Oldukları yere mıhlanmış gibi aniden duraksamışlardı ve kesinlikle daha fazla yaklaşmak istemiyorlardı. O şeyle aralarında iki metre falan olmalıydı, fısıltılarını ya da ayak seslerini duyar duymaz onlara doğru dönmüştü.
Karanlık Tanrı Asdum, bu dünyadaki tüm habis ve kötü şeylerin karanlık efendisi, tüm haşmetiyle karşılarında dikiliyordu. Beyazı olmayan, simsiyah gözleri dipsiz birer kuyu misali ikisinin de üzerindeydi ve onları boğuyordu. Kaç milenyum öncesinden kaldığı unutulan yazıtlar ve kitaplarda tarif edilen o oniks gibi gözler, gümüşi-siyah keçi boynuzları, aralık ağzından çıkan çatallı dili ve yaban domuzunu andıran dişleriyle onu tanımak hiç ama hiç zor değildi.
Neredeyse üç metreden uzun olmalıydı, siyah zırhı metal gibi görünse de tüm ışığı emen korkunç bir gölge formuydu. Zırhı görmelerine engel olsa da Morrigan o kapkara tenin üzerine ateşle damgalanan korkunç rünleri gözünün önüne getirebilecek kadar iyi biliyordu.

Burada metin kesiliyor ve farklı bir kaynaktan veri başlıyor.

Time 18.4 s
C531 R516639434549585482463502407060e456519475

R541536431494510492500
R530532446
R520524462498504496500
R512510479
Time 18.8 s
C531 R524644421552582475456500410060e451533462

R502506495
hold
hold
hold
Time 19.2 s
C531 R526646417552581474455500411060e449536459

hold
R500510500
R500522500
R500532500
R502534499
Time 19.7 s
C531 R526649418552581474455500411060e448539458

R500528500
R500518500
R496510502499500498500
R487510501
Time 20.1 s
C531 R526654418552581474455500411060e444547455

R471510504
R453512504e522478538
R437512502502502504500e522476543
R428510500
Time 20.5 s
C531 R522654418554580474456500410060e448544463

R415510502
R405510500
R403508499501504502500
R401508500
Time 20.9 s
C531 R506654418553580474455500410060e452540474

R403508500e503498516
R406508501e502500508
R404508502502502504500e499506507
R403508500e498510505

Elinde en karanlık efsanelerde anlatılagelen Nuruhai isimli kılıcını tutuyordu. Kılıç, Morrigan'la hemen hemen aynı boydaydı ve kabzasından metaline kadar kara büyüyle dövülen çelikten yapılmıştı. Üzerinde garip, keskin hatlı helezonik şekiller vardı.
Asdum hızla döndü ve kollarını açarak onları adeta selamladı.

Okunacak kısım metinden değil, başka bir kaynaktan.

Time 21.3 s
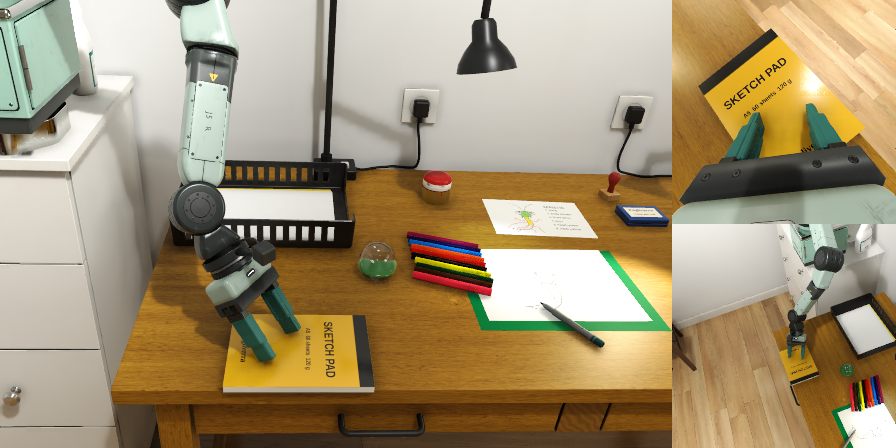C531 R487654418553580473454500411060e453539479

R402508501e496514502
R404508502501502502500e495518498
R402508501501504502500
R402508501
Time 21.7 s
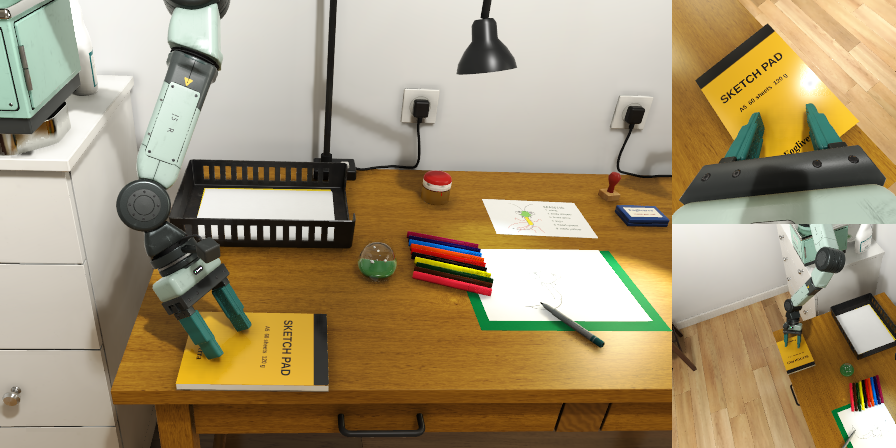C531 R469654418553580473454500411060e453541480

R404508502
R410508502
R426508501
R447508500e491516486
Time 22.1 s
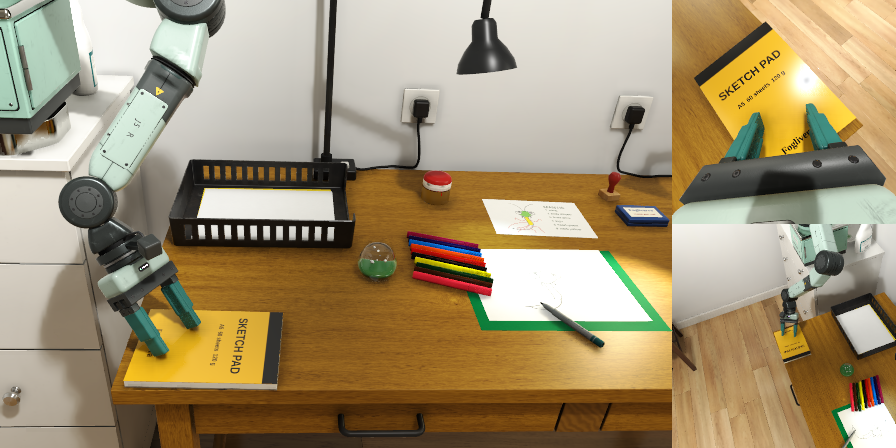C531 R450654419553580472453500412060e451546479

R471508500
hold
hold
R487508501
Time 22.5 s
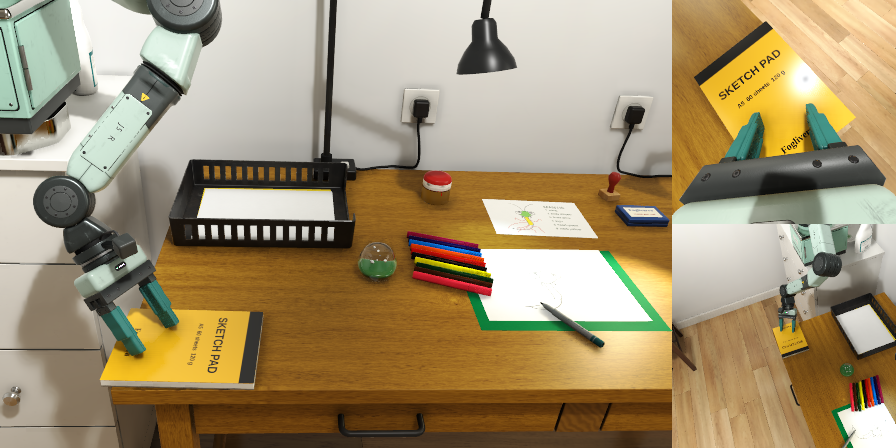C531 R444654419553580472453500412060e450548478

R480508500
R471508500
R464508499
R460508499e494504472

"Selam olsun, Gecenin Varisi'ne ve onun eşine... Nihayet bu topraklara ayak basabilmemi sağlayan genç kara feyle karşılaşabildim."
"Neyden bahsediyorsun sen?" Kendi sesi sanki çok uzaklardan geliyordu. Eamon'ın anlam vermeye çalışan bakışlarının ağırlığını üzerinde hissedebiliyordu.

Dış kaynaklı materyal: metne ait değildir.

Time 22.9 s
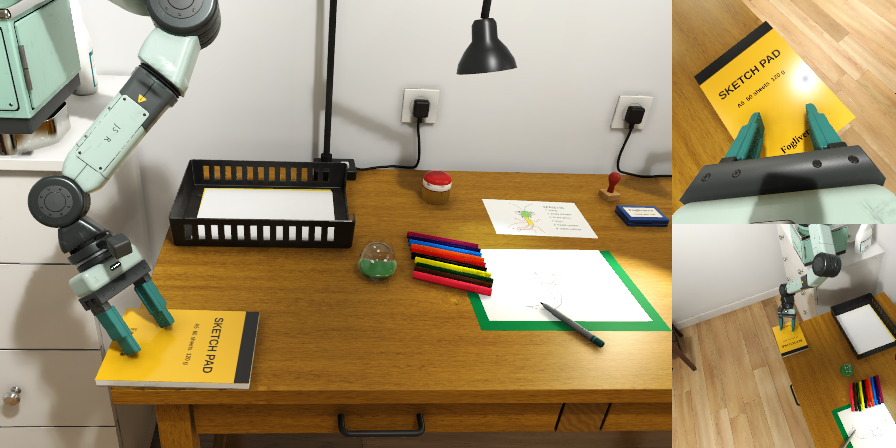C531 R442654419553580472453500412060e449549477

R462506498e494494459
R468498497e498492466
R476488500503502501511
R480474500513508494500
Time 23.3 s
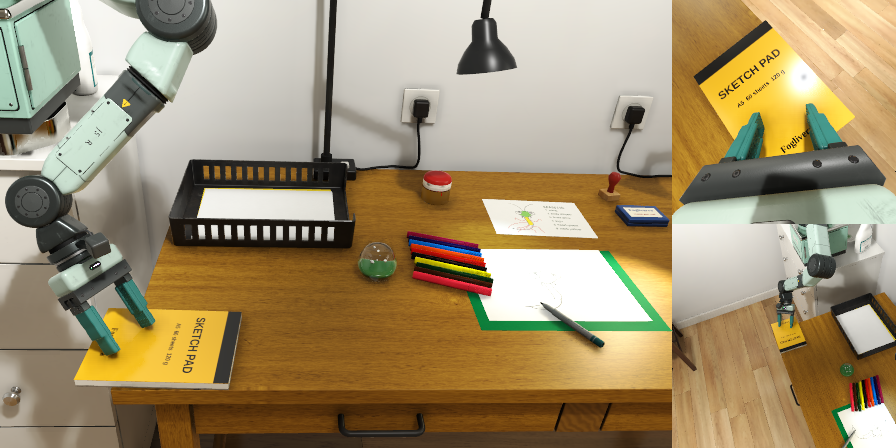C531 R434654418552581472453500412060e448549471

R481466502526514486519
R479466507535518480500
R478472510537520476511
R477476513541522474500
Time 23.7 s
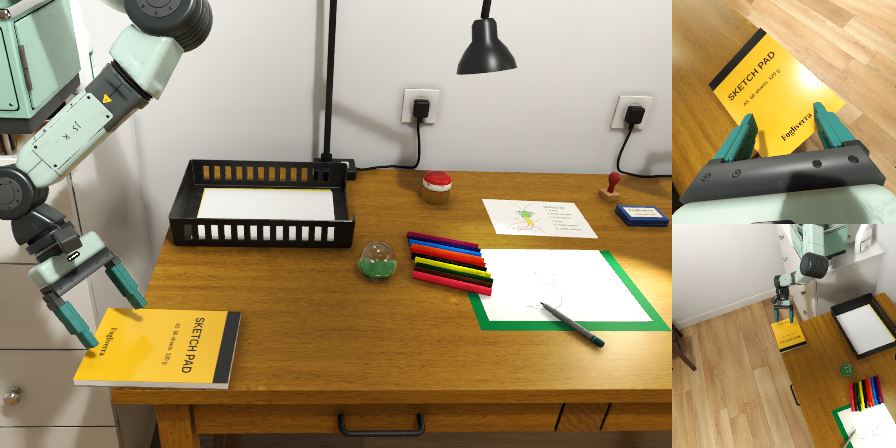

Asdum gülerek, neredeyse neşeli bir şekilde yanıt verirken kollarını indirdi. Zırhlı elleri, toprağa bir dikili taş misali sapladığı kara kılıcın kabzasında buluştu.
"Sana öyle diyorlar, değil mi? Işığın ve karanlığın gücüne aynı anda sahip olan küçük, talihsiz kız... Kara feylerden olan ama güneşin altında aydınlığın çocuklarıyla yaşayan... Benim küçük mirasçım." Karanlık tanrı keyifle gülerken çatal dili dikkat dağıtıcı bir şekilde dudaklarının arasında gözüküp kayboluyordu.
"Morrigan?" Eamon bir adım önde, tetikte bekliyordu. Kılıcının ucunu Asdum'a doğrulturken bir an bile tereddüt etmedi.
"Ben senin hiçbir şeyin değilim. Ödünç aldığım güç, bir amaç uğruna verildi bana. Gücün kim tarafından verildiğinden çok, ne için kullanıldığı önemlidir. Öyle değil mi?" En azından Morrigan öyle olmasını umuyordu.
"Belki öyledir, küçük kız. Ama belki de değildir... Belki de almayı istediğin intikamla teslim olduğun, sana güç değil zayıflık getirir." Devasa kılıcı kaldırıp zırhının kemerindeki kınına sokarken metal metale sürtünerek iç gıcıklayıcı bir ses çıkardı. "Sonucu ne olursa olsun, nihayet bu topraklara ayak basabiliyor oluşumu sana borçluyum."
"Gerçekten, neyden bahsettiğini sanıyorsun sen?" Eamon kelimeleri adeta tükürürcesine söylemişti.
"N-nasıl?" Morrigan bir rüyada, daha doğrusu bir kabusta gibi sorarken neler olduğunu yavaş yavaş anlamaya başlamıştı.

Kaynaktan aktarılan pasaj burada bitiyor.